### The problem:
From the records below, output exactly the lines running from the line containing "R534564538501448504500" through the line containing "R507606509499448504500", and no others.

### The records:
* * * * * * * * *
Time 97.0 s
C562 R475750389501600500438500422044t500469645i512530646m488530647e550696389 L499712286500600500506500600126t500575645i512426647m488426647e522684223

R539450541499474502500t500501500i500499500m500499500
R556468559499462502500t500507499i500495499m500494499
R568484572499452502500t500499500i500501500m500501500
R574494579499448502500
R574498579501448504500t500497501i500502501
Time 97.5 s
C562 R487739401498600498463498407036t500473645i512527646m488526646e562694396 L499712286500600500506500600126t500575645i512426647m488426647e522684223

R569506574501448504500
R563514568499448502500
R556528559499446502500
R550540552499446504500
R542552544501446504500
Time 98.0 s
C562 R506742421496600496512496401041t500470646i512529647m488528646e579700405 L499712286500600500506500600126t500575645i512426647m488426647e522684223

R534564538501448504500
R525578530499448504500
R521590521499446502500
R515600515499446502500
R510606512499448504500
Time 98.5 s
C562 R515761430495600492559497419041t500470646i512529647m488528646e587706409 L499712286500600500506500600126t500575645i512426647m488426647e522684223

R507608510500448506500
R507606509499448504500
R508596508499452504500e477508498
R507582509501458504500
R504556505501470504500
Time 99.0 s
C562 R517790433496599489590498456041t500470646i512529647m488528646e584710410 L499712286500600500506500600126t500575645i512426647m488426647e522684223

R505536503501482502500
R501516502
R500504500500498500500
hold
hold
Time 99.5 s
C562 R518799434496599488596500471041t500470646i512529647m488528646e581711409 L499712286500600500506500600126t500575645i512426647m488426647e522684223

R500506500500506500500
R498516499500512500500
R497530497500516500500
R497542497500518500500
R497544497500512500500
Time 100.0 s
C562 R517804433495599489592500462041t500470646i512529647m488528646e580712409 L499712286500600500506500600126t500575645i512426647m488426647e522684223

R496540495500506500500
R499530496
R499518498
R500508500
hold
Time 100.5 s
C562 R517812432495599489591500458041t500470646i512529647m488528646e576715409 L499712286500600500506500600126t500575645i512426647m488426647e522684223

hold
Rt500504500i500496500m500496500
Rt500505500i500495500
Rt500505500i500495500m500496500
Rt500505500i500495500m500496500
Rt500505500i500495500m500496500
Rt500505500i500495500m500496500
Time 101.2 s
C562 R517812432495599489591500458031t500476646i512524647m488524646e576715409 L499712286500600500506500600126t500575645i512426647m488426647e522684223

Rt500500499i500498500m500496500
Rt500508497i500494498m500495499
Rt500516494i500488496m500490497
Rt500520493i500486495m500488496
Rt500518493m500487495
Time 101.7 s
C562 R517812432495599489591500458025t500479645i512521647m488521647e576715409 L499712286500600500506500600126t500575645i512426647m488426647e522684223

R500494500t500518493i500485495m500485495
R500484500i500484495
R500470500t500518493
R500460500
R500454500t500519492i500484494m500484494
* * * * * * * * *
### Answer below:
R534564538501448504500
R525578530499448504500
R521590521499446502500
R515600515499446502500
R510606512499448504500
Time 98.5 s
C562 R515761430495600492559497419041t500470646i512529647m488528646e587706409 L499712286500600500506500600126t500575645i512426647m488426647e522684223

R507608510500448506500
R507606509499448504500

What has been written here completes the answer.